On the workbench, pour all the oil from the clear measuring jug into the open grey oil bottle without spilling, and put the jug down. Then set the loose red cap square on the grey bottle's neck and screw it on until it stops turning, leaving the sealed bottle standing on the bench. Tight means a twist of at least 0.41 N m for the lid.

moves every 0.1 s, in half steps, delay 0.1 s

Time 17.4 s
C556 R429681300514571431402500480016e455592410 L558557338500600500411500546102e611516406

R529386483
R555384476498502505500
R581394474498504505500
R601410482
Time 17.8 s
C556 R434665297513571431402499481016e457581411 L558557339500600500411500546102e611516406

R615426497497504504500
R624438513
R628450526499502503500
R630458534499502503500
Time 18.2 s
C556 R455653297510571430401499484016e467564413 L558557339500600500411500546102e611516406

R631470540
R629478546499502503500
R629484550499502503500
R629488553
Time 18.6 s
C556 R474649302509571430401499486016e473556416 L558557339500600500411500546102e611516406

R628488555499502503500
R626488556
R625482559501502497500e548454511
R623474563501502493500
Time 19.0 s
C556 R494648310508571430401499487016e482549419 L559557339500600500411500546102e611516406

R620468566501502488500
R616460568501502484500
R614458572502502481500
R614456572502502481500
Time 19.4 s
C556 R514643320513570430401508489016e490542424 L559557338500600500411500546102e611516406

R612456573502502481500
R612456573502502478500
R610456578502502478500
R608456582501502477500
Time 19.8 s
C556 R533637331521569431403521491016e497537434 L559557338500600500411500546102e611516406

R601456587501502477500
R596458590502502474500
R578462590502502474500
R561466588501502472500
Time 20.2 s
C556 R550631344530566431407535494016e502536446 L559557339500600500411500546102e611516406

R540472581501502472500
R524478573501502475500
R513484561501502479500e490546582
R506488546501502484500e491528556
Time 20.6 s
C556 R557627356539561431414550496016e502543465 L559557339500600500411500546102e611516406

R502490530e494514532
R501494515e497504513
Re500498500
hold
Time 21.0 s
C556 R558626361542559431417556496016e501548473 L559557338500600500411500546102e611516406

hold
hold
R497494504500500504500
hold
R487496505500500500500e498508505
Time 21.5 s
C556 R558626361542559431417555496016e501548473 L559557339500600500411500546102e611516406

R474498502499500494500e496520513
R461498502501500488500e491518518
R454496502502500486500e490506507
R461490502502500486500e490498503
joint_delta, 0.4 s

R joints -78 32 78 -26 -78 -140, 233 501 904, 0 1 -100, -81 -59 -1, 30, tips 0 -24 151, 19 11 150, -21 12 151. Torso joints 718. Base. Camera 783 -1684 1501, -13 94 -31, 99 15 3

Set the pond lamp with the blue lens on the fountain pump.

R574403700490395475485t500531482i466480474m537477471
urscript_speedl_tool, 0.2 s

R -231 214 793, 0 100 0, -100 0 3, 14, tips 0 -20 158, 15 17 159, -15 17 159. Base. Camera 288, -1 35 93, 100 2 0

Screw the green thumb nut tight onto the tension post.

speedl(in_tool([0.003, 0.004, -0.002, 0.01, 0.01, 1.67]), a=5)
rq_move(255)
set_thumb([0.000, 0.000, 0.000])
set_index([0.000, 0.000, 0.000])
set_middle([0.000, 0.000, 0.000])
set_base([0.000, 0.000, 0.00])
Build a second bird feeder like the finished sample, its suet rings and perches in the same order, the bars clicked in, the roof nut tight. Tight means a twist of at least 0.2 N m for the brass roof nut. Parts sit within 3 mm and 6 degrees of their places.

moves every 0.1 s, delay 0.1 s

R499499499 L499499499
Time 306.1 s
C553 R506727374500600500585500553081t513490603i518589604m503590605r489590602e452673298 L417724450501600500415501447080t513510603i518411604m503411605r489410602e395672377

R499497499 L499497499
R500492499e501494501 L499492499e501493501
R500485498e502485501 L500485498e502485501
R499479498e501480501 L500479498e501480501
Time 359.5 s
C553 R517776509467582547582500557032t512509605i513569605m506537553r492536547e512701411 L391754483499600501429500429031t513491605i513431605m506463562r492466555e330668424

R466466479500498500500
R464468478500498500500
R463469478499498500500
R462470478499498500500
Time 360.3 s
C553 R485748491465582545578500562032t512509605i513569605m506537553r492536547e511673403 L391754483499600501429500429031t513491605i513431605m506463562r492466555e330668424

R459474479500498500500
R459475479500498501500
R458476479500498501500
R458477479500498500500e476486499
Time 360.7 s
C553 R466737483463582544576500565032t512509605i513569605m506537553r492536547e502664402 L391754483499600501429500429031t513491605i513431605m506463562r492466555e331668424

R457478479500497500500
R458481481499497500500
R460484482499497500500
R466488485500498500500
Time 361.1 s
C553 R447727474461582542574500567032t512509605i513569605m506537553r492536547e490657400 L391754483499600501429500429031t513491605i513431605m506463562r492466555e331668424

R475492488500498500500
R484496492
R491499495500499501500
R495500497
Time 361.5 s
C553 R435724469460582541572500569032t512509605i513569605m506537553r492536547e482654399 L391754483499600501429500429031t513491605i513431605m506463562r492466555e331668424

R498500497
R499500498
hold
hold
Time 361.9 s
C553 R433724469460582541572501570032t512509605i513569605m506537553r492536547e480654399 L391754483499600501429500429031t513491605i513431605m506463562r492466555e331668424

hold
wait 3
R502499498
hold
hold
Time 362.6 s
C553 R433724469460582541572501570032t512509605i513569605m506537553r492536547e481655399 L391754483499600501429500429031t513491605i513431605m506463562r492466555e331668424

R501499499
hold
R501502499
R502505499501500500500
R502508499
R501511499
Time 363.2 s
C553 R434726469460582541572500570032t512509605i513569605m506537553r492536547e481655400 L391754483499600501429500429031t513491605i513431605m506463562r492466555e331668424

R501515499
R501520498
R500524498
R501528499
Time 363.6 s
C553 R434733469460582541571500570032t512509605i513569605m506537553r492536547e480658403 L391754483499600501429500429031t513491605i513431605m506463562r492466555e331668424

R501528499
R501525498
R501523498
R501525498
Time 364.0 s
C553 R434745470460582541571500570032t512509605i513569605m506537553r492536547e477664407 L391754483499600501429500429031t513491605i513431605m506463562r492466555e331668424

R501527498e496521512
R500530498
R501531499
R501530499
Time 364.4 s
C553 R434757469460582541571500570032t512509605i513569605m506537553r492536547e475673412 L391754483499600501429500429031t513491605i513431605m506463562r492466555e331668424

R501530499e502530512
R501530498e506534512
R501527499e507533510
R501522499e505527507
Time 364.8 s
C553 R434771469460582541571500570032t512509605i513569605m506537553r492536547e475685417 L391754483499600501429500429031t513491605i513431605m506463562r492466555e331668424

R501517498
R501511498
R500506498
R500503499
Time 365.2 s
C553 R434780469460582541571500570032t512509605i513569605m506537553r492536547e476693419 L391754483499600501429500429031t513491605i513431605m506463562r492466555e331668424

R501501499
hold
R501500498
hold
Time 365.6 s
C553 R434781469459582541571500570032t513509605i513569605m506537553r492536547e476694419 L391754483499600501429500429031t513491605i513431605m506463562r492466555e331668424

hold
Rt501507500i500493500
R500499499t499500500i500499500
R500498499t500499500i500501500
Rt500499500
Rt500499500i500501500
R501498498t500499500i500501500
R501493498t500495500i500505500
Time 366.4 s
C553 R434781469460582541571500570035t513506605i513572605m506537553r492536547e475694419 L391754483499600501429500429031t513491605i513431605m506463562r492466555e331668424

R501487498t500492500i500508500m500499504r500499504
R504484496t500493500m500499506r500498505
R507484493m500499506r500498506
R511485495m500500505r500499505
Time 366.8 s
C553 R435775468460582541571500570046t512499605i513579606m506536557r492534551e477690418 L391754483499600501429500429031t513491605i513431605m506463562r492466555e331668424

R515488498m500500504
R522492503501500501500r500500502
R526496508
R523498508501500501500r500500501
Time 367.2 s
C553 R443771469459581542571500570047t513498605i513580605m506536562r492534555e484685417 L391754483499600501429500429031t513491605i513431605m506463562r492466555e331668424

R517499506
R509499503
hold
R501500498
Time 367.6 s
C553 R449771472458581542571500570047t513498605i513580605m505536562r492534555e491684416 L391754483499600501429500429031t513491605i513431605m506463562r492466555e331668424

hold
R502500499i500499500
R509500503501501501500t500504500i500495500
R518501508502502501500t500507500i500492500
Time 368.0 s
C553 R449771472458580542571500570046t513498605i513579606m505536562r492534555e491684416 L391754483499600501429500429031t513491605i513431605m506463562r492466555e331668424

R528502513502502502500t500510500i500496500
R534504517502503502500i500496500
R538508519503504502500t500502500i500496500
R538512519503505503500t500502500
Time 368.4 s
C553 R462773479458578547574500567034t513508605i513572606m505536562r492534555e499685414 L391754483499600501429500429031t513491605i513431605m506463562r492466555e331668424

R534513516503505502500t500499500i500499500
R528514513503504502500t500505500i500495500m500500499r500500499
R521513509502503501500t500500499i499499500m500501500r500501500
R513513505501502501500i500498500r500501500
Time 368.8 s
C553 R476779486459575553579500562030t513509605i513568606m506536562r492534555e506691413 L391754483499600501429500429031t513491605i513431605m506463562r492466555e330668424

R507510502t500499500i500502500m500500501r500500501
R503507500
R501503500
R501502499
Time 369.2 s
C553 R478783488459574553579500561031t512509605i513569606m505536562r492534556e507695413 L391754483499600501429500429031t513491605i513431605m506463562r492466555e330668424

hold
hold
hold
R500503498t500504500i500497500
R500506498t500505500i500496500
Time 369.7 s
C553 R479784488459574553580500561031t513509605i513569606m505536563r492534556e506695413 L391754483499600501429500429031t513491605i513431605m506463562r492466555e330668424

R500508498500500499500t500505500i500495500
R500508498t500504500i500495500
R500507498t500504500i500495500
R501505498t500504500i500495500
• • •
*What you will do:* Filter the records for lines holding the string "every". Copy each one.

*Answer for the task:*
moves every 0.1 s, in half steps, delay 0.1 s
moves every 0.1 s, delay 0.1 s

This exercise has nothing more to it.